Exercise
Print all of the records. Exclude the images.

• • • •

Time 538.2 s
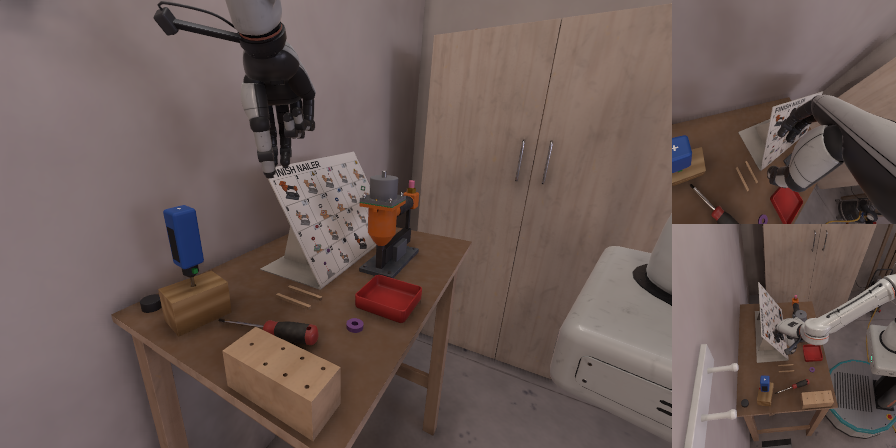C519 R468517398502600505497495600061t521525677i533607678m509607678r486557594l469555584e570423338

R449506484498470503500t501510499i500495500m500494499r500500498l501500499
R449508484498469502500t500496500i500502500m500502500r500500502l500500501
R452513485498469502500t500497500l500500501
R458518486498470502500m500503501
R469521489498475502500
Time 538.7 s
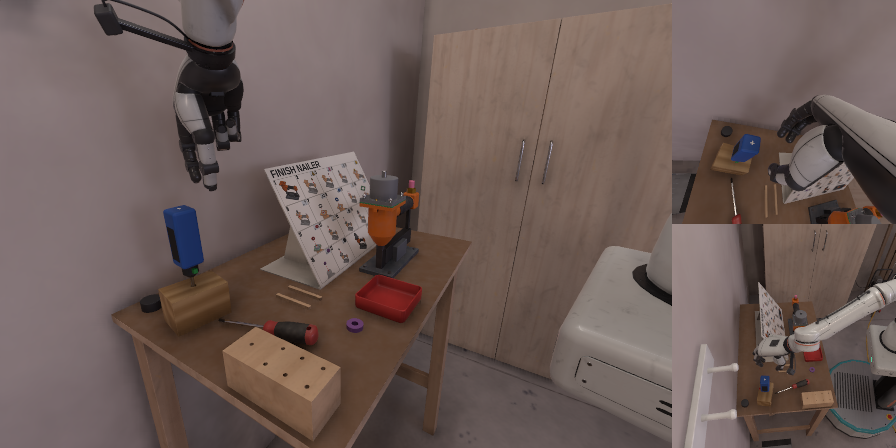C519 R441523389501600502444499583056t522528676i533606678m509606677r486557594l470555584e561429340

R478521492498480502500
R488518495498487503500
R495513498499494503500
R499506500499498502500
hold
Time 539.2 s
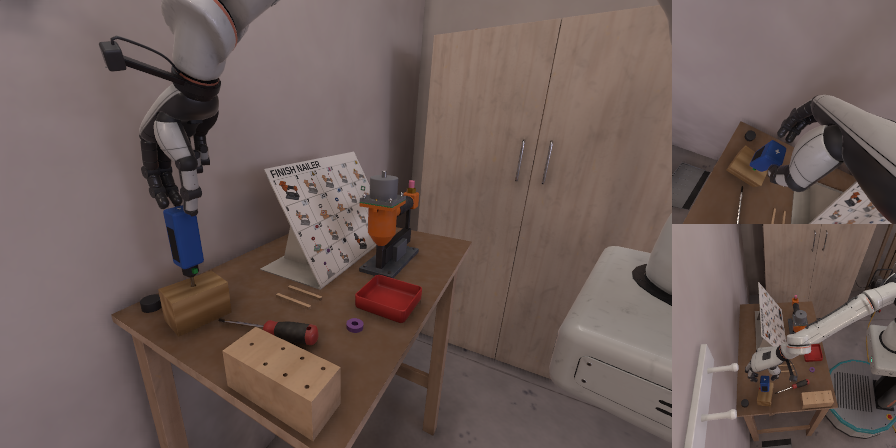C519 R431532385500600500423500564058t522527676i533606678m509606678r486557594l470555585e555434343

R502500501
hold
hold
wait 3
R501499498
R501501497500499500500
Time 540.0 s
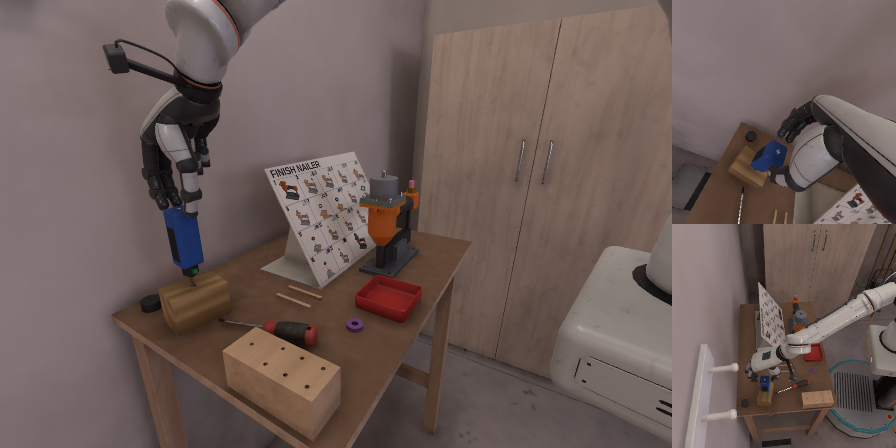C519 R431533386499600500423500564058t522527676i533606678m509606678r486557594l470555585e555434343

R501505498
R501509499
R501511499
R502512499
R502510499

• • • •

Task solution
Time 538.2 s
C519 R468517398502600505497495600061t521525677i533607678m509607678r486557594l469555584e570423338

R449506484498470503500t501510499i500495500m500494499r500500498l501500499
R449508484498469502500t500496500i500502500m500502500r500500502l500500501
R452513485498469502500t500497500l500500501
R458518486498470502500m500503501
R469521489498475502500
Time 538.7 s
C519 R441523389501600502444499583056t522528676i533606678m509606677r486557594l470555584e561429340

R478521492498480502500
R488518495498487503500
R495513498499494503500
R499506500499498502500
hold
Time 539.2 s
C519 R431532385500600500423500564058t522527676i533606678m509606678r486557594l470555585e555434343

R502500501
hold
hold
wait 3
R501499498
R501501497500499500500
Time 540.0 s
C519 R431533386499600500423500564058t522527676i533606678m509606678r486557594l470555585e555434343

R501505498
R501509499
R501511499
R502512499
R502510499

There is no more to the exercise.